Where the Moros are, there is grass

My Ateneo-educated lawyer friend and neighbor, many of whose sharp insights inspired a lot of articles in this space, has given me a new perspective about Maguindanao and the Moros in light of recent incidents in that crying place.

My friend and I usually converse across the top of our cars on those occasions that we find the time to wash our cars ourselves before going to the office. It is not often that we meet over this chore, but in the times that we do, it is always a pleasure.

As usual, he starts our conversation with some remark about the latest news, and his latest quip was naturally about the massacre. Attorney, which is how Filipinos call all lawyers, asked me if I noticed something in the photos and video footages taken of the massacre site.

I said I did but did not quite get what he meant. He said from across the roof of his car: “Grass! Everything is all grass! There are no crops. No nothing. Just grass!” Yes, I think I remember. The area surrounding the dug up pit and the hills beyond were all run over by grass.

So? I still did not get it about the grass. So he proceeded to explain. He said he used to work for a large corporation and had been all over Mindanao, including areas of conflict such as Maguindanao and its neighboring provinces. And where Moros are, there is usually just grass.

In areas where there are large Christian populations, he said, the land is often tilled and agricultural produce is abundant, feeding people and fueling the economy. But in areas where Moros predominate, lands are often idle and untilled, given in to nothing but grass.

These areas are often areas of conflict because, he said, instead of working the land and becoming productive, these people prefer quick fixes. The problem is that the quick fixes they choose are often against the law, hence criminal activity grows rampant.

These people, Attorney said, are using the criminality and the threat of violence to hold the government hostage. God knows, he said, how much money the government has already poured into these areas. But they all go to the pockets of the warlords who have nothing to show for it.
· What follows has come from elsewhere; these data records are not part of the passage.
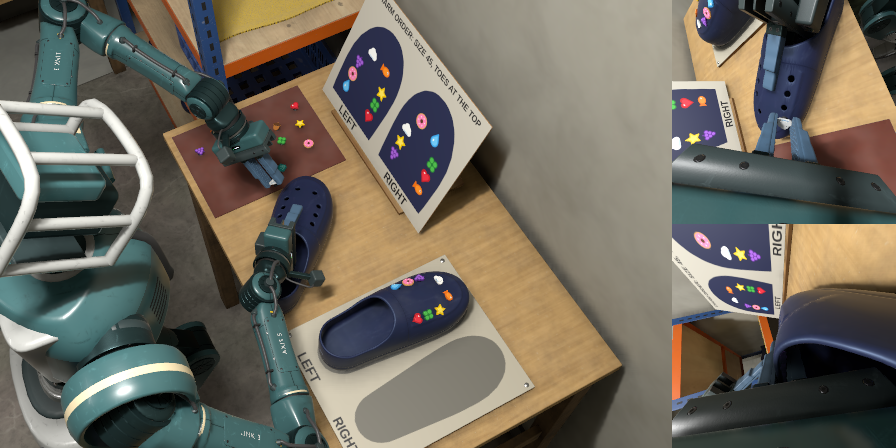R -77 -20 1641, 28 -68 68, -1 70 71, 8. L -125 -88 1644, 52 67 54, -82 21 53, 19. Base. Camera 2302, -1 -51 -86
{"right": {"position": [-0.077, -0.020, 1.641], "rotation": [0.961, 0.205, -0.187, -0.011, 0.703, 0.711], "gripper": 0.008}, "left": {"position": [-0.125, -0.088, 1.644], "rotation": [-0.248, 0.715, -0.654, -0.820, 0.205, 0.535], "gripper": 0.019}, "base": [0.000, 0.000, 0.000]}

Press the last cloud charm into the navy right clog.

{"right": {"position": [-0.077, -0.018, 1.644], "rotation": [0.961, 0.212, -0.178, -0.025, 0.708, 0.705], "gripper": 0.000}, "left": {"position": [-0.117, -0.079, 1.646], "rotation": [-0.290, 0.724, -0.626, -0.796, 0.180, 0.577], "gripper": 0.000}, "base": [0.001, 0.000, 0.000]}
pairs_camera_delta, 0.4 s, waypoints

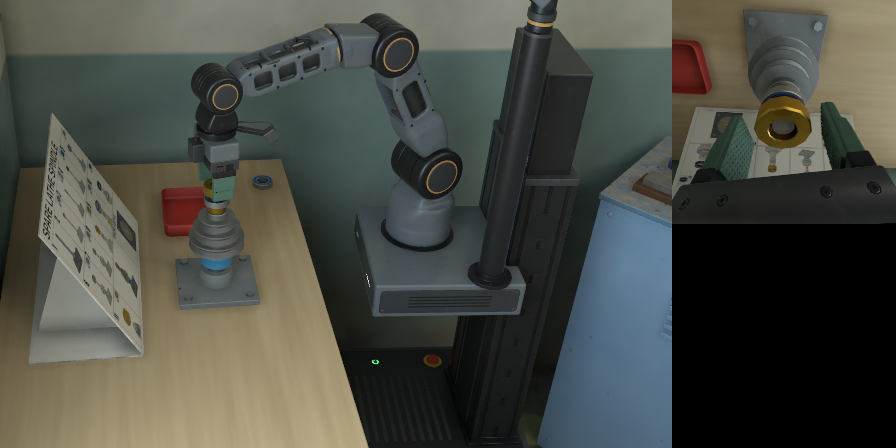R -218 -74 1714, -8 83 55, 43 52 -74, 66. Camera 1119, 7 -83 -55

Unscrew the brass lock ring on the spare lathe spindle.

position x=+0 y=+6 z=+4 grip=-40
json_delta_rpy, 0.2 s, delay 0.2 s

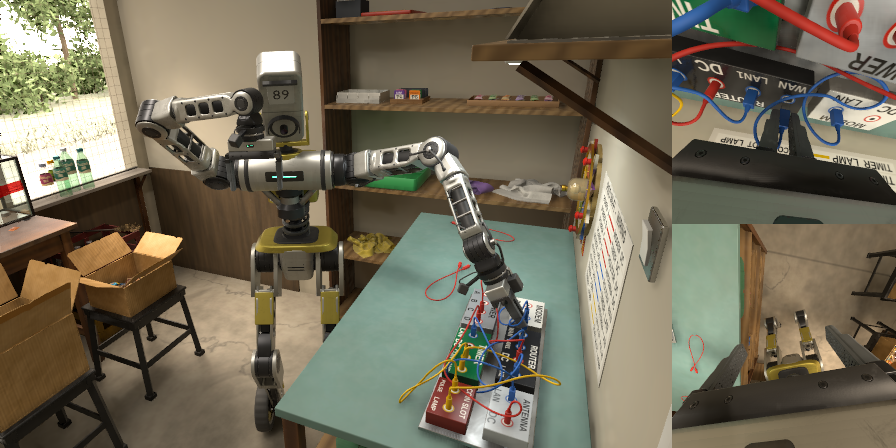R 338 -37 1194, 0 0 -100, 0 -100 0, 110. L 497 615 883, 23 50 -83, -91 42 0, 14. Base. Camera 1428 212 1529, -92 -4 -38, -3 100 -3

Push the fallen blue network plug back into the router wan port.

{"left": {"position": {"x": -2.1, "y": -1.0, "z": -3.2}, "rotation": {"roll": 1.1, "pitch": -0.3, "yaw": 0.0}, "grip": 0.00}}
The government, he says, understands that the only way to keep these people at bay is to keep on buying what little peace they are willing to concede, afraid that they may make good their threat of blowing up the whole place into one mighty conflagration.

But, Attorney insists, he also knows a lot of Moros who have not chosen to live by quick fixes but have made meaningful lives for themselves. And these other kind of Moros said the threat of violence, of violent secession, is just a bluff.

He said that if only the government will call this bluff and schedule a plebiscite to ask the Moros whether they want to have a separate Moro republic or not, the result will be a resounding No.

Most right-thinking Moros do not want a separate Moro republic because if that happens, it will just be divided among the different warring clans who will then proceed to kill one another and the new republic will only implode in one great intra-Moro conflagration.

The news photos and video footages of Maguindanao also showed the provincial capitol in the capital. It is a very imposing building, fenced in like a fortress by a high concrete fence. Taken against the grass, there is neither symmetry nor coherence.

The provincial capitol, unlike similar buildings elsewhere, does not provide an open and inviting picture. It looks impregnable, as if built by people who not only intend to stay there forever but also are oblivious to conditions outside its walls. Even grass is unwanted there.